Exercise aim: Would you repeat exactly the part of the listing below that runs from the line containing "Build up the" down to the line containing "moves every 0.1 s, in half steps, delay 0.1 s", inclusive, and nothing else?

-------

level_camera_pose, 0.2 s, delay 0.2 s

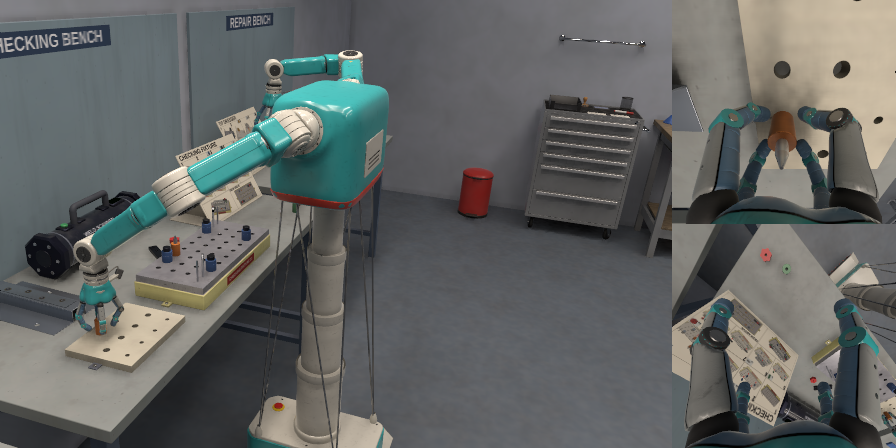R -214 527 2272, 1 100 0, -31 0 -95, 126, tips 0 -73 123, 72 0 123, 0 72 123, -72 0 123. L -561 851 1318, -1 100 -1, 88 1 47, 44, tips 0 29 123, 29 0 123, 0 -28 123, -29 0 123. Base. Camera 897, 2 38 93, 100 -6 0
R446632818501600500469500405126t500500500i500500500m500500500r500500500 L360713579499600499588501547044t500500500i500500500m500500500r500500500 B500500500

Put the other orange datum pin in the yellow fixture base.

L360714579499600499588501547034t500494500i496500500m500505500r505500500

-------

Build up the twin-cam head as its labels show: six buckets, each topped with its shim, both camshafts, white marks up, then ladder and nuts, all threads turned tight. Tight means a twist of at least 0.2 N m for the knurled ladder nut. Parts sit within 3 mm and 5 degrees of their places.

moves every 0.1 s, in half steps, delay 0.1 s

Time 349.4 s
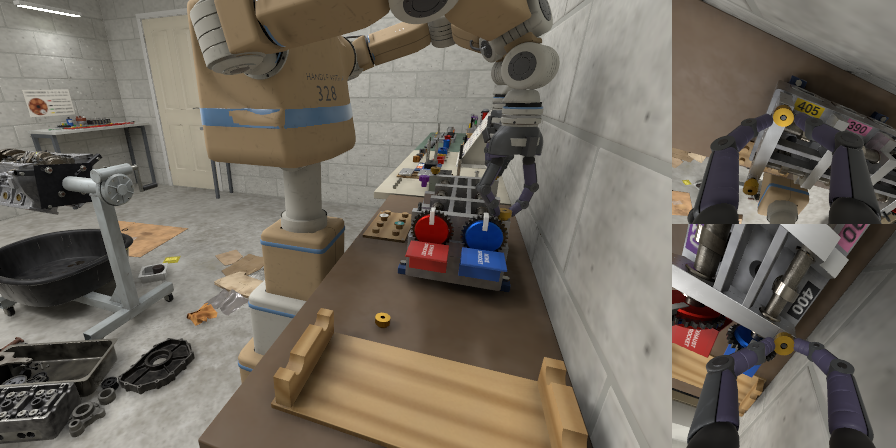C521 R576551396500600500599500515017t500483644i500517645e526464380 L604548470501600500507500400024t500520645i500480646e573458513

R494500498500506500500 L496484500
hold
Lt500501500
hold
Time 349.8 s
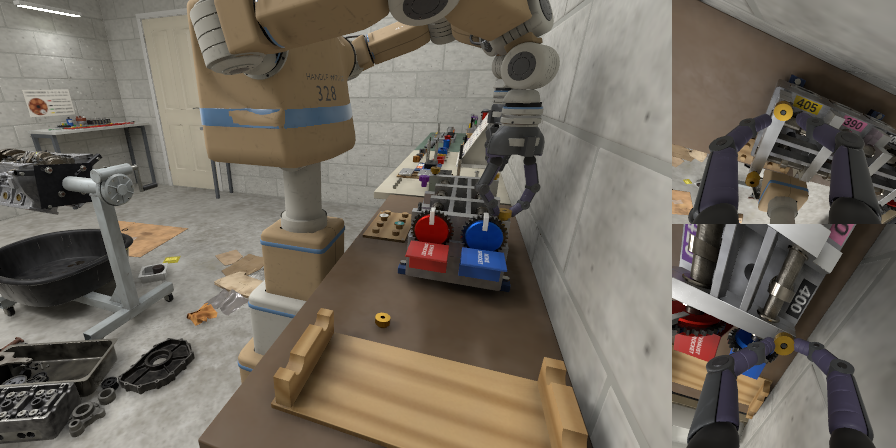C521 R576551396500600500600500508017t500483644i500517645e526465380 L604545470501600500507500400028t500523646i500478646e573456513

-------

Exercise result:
Build up the twin-cam head as its labels show: six buckets, each topped with its shim, both camshafts, white marks up, then ladder and nuts, all threads turned tight. Tight means a twist of at least 0.2 N m for the knurled ladder nut. Parts sit within 3 mm and 5 degrees of their places.

moves every 0.1 s, in half steps, delay 0.1 s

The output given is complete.